Recently, a guest commentary by former Congressman Richard Lehman in the Sept. 27 Sierra Star said that it is not right for citizens to condemn the decision arrived at by government officials to allow the North Fork Rancheria of Mono Indians to create new Indian lands and place a casino in the midst of their community near Madera. Yet, Mr. Lehman knows the process is not yet final. The Secretary of the Interior must still issue a Notice of Decision, which provides an opportunity to all affected parties for judicial review of the acquisition of new Indian lands.

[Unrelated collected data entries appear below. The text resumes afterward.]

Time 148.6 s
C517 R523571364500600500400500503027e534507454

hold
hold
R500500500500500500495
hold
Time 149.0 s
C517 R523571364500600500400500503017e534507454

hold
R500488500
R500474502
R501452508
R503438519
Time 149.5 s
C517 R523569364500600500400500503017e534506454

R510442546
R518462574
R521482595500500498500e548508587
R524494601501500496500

A judicial review is the only method that private property owners and citizen's organizations have to actually participate and raise concerns over the introduction of a tribal casino on Highway 99. This is because federal decision makers have purposefully and intentionally excluded them from any role in the Department of the Interior's decision making process.
If the surrounding community of citizens is expected to be welcoming neighbors to a tribal casino, citizens must be assured, through a judicial review, that the integrity of the decision is free from bureaucratic bias, flawed analysis and casino interests' checkbook influence. After all, it is casino investors from Las Vegas fronting the tribe to promote a casino on land that is not a reservation where no one else can.
Certainly the citizens of the community deserve to have their voices heard and their legitimate concerns fairly and objectively evaluated.
A Las Vegas company owns the land at the casino sight. All state laws and county codes still apply to this land. Making this Indian land will take it out of the regulatory authority of the state and the county, thereby removing state environmental laws, the civil regulatory laws enacted to protect the rights of all citizens and then provide a tax exempt status to the land and tribal businesses.
However, a decision delivered June 2012, by U.S. Supreme Court in Salazar vs. Patchak opened the doors of justice to land owners and citizen groups on Indian lands decisions and casino determinations. Citizens are now able to challenge all aspects of the Secretary of the Interior's decisions, whether it's a challenge to the National Environmental Protection Policy, a trust decision or any casino determination under the Indian Gaming Regulatory Act.
For example, a National Environmental Policy Act review of the North Fork proposal failed to include consultation and comment from the Madera Municipal Airport Commission. The proposed North Fork casino is sited at the departure end of the airport runway in an area that allows for only 150 persons per acre, one building per every 4-6 acres and all assemblies restricted to 150 persons per acre.
This recommended state restriction on land use is a measure to protect the safety of the public. Yet, there is no mention in the North Fork environmental review of local land use around the airport even though the Federal Aviation Agency states it is the land owners responsibility to conform to local land use.
Clearly, the current administration views the court ruling in Patchak as making their own jobs troublesome and burdensome. Most governments, state agencies, private property owners and citizen's organizations are thankful that the court is requiring the Bureau of Indian Affairs (BIA) to abide by the law and basically do the job it was supposed to in the first place.
The court upheld the federal law that has existed to protect the rights and private property rights of all citizens from the abuse of federal overreaching actions. The BIA chose to ignore the law and now complains their job is too hard.
The Congressman knows, citizens not only deserve but have a legal right to condemn and challenge overreaching federal decisions -- especially decisions to place a casino in their midst.
-- Cheryl Schmit is founder and director of Stand Up for California, an organization with a focus on gambling issues.